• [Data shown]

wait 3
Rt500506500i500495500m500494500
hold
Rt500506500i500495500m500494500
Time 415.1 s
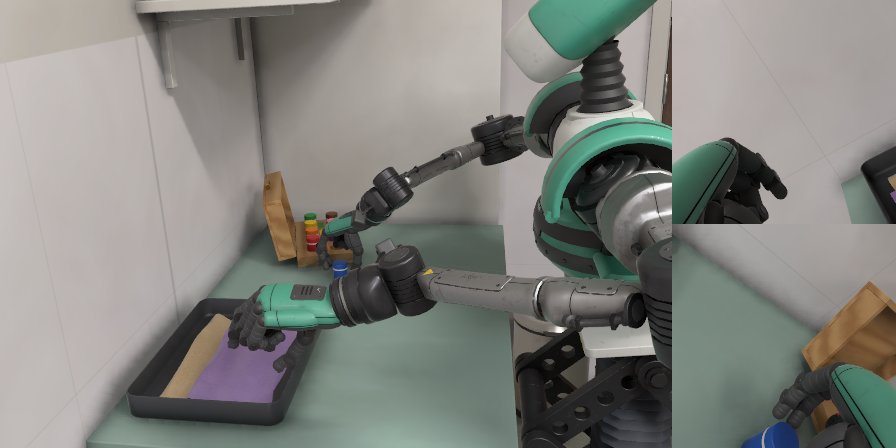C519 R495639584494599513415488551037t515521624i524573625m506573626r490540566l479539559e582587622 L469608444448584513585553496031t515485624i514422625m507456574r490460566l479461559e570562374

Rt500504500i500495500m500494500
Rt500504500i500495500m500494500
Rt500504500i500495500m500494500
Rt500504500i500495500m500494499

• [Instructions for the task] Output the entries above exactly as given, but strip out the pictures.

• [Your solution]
wait 3
Rt500506500i500495500m500494500
hold
Rt500506500i500495500m500494500
Time 415.1 s
C519 R495639584494599513415488551037t515521624i524573625m506573626r490540566l479539559e582587622 L469608444448584513585553496031t515485624i514422625m507456574r490460566l479461559e570562374

Rt500504500i500495500m500494500
Rt500504500i500495500m500494500
Rt500504500i500495500m500494500
Rt500504500i500495500m500494499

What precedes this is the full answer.